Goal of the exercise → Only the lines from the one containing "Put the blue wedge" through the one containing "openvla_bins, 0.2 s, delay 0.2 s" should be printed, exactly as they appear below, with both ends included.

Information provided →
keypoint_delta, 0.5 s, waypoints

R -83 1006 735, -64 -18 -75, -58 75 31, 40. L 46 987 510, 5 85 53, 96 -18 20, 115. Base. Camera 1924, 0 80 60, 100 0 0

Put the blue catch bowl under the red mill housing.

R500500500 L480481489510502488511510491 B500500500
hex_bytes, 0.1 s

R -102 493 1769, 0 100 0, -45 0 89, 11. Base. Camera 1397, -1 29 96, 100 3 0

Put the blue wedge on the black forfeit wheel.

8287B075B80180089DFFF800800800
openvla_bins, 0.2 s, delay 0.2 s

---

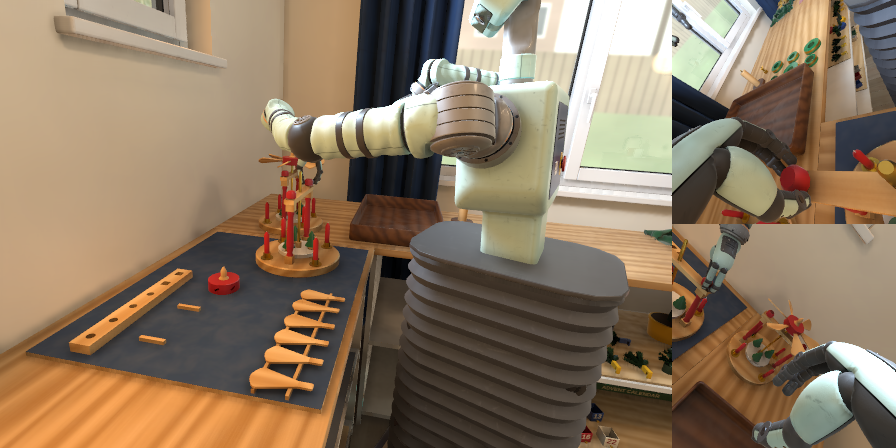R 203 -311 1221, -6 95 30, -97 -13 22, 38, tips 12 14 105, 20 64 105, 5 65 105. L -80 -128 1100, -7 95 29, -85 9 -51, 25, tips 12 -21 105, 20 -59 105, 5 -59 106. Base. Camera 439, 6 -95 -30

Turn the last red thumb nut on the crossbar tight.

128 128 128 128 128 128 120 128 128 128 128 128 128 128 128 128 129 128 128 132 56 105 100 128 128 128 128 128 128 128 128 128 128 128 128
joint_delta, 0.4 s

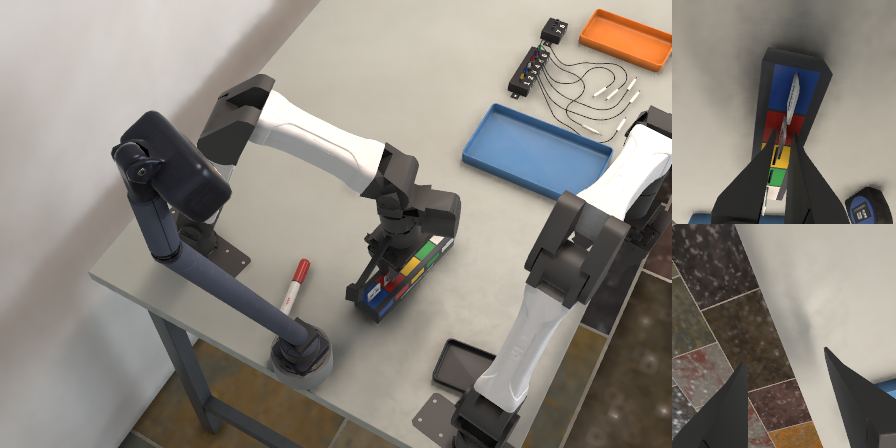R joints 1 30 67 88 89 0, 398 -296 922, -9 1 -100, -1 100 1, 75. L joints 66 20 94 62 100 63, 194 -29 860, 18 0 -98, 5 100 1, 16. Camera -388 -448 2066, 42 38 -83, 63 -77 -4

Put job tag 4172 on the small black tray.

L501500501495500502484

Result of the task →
Put the blue wedge on the black forfeit wheel.

8287B075B80180089DFFF800800800
openvla_bins, 0.2 s, delay 0.2 s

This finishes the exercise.